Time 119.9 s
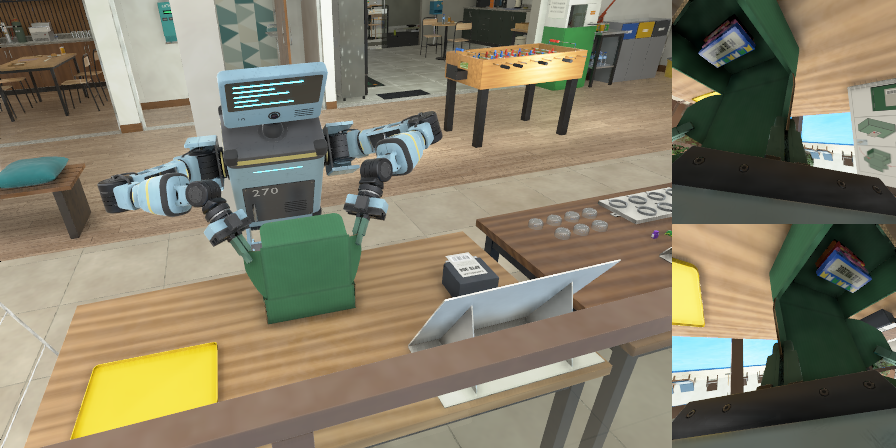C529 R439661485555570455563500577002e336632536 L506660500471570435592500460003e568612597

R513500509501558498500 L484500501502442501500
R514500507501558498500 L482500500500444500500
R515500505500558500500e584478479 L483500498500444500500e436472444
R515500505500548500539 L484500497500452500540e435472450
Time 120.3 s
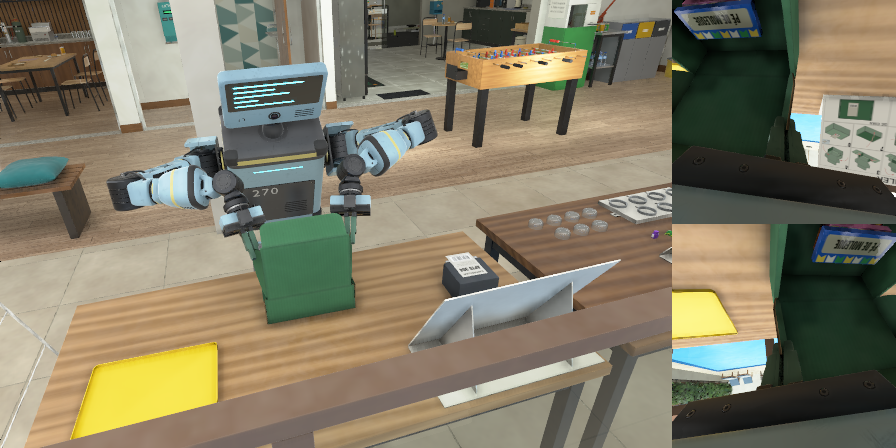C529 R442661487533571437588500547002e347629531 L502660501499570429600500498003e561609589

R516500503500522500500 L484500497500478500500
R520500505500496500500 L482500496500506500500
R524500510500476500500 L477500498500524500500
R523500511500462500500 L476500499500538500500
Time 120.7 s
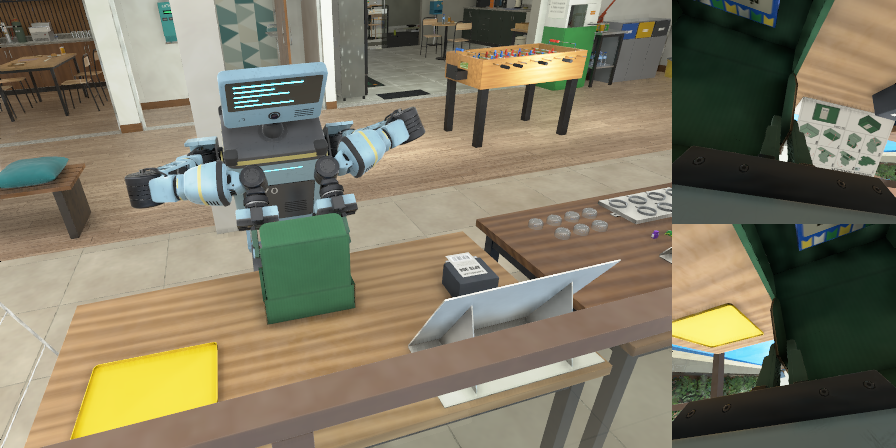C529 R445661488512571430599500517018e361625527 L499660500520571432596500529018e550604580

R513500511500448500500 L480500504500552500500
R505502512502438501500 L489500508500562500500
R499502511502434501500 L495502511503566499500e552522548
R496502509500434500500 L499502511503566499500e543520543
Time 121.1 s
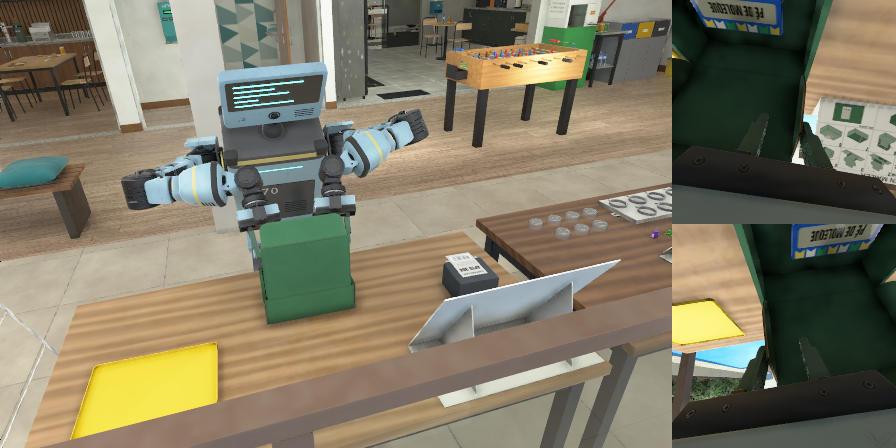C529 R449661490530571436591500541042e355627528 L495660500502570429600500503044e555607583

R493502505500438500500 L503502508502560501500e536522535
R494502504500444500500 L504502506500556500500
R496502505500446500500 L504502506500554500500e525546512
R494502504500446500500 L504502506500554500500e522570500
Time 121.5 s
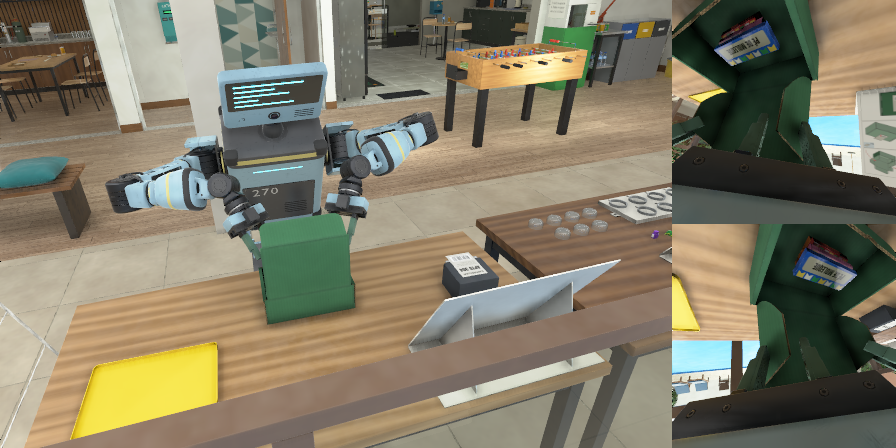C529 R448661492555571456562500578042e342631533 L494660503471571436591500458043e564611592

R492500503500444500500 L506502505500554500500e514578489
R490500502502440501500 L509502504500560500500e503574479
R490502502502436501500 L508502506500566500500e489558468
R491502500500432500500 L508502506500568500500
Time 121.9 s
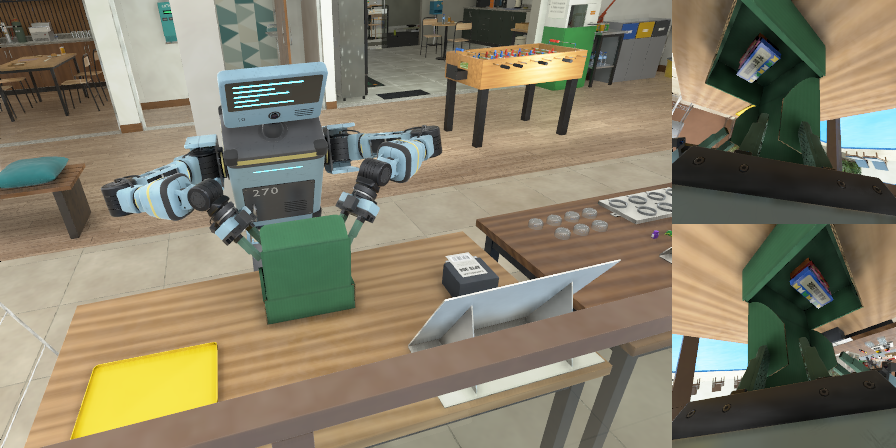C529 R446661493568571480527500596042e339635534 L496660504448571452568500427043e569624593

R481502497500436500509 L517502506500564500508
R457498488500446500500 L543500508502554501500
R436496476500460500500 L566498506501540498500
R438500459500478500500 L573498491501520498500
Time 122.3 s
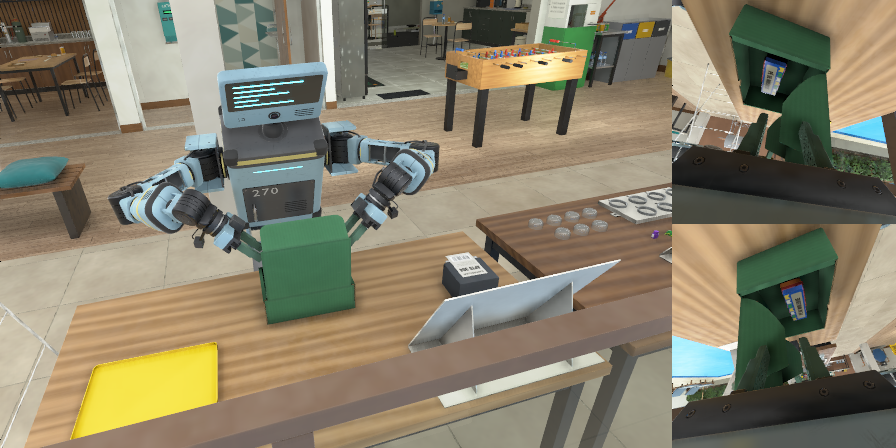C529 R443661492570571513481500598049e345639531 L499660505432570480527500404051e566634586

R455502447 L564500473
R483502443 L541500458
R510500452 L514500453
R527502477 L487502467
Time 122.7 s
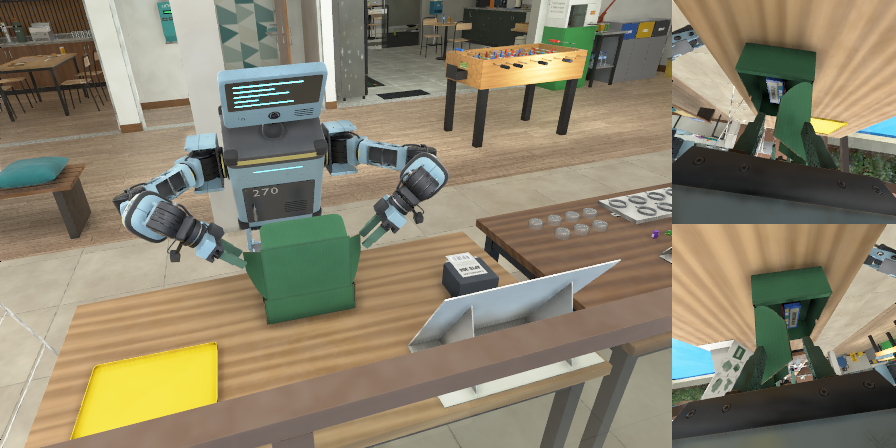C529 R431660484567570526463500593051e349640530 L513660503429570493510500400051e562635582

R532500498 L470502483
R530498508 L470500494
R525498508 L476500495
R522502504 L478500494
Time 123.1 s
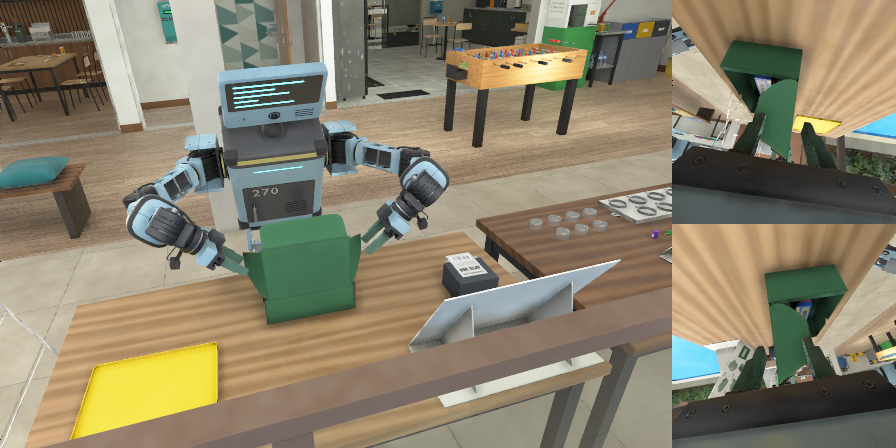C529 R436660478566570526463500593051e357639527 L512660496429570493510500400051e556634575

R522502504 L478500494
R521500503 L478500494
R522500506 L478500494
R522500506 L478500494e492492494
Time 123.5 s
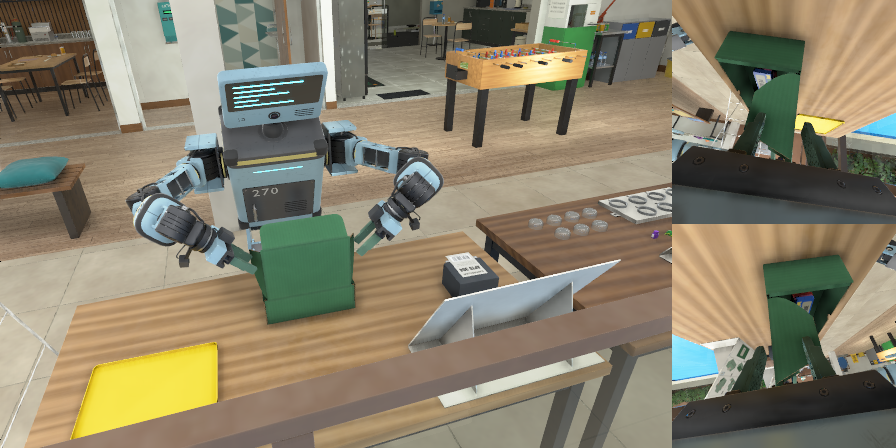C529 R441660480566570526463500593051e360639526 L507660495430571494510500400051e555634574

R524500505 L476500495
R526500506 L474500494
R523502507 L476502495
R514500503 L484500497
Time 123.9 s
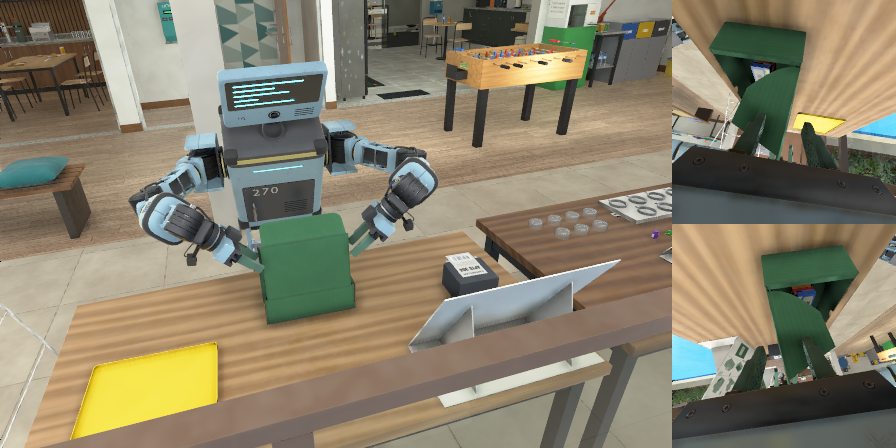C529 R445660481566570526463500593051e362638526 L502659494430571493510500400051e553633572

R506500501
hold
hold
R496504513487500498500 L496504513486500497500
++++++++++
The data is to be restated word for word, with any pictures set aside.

Time 119.9 s
C529 R439661485555570455563500577002e336632536 L506660500471570435592500460003e568612597

R513500509501558498500 L484500501502442501500
R514500507501558498500 L482500500500444500500
R515500505500558500500e584478479 L483500498500444500500e436472444
R515500505500548500539 L484500497500452500540e435472450
Time 120.3 s
C529 R442661487533571437588500547002e347629531 L502660501499570429600500498003e561609589

R516500503500522500500 L484500497500478500500
R520500505500496500500 L482500496500506500500
R524500510500476500500 L477500498500524500500
R523500511500462500500 L476500499500538500500
Time 120.7 s
C529 R445661488512571430599500517018e361625527 L499660500520571432596500529018e550604580

R513500511500448500500 L480500504500552500500
R505502512502438501500 L489500508500562500500
R499502511502434501500 L495502511503566499500e552522548
R496502509500434500500 L499502511503566499500e543520543
Time 121.1 s
C529 R449661490530571436591500541042e355627528 L495660500502570429600500503044e555607583

R493502505500438500500 L503502508502560501500e536522535
R494502504500444500500 L504502506500556500500
R496502505500446500500 L504502506500554500500e525546512
R494502504500446500500 L504502506500554500500e522570500
Time 121.5 s
C529 R448661492555571456562500578042e342631533 L494660503471571436591500458043e564611592

R492500503500444500500 L506502505500554500500e514578489
R490500502502440501500 L509502504500560500500e503574479
R490502502502436501500 L508502506500566500500e489558468
R491502500500432500500 L508502506500568500500
Time 121.9 s
C529 R446661493568571480527500596042e339635534 L496660504448571452568500427043e569624593

R481502497500436500509 L517502506500564500508
R457498488500446500500 L543500508502554501500
R436496476500460500500 L566498506501540498500
R438500459500478500500 L573498491501520498500
Time 122.3 s
C529 R443661492570571513481500598049e345639531 L499660505432570480527500404051e566634586

R455502447 L564500473
R483502443 L541500458
R510500452 L514500453
R527502477 L487502467
Time 122.7 s
C529 R431660484567570526463500593051e349640530 L513660503429570493510500400051e562635582

R532500498 L470502483
R530498508 L470500494
R525498508 L476500495
R522502504 L478500494
Time 123.1 s
C529 R436660478566570526463500593051e357639527 L512660496429570493510500400051e556634575

R522502504 L478500494
R521500503 L478500494
R522500506 L478500494
R522500506 L478500494e492492494
Time 123.5 s
C529 R441660480566570526463500593051e360639526 L507660495430571494510500400051e555634574

R524500505 L476500495
R526500506 L474500494
R523502507 L476502495
R514500503 L484500497
Time 123.9 s
C529 R445660481566570526463500593051e362638526 L502659494430571493510500400051e553633572

R506500501
hold
hold
R496504513487500498500 L496504513486500497500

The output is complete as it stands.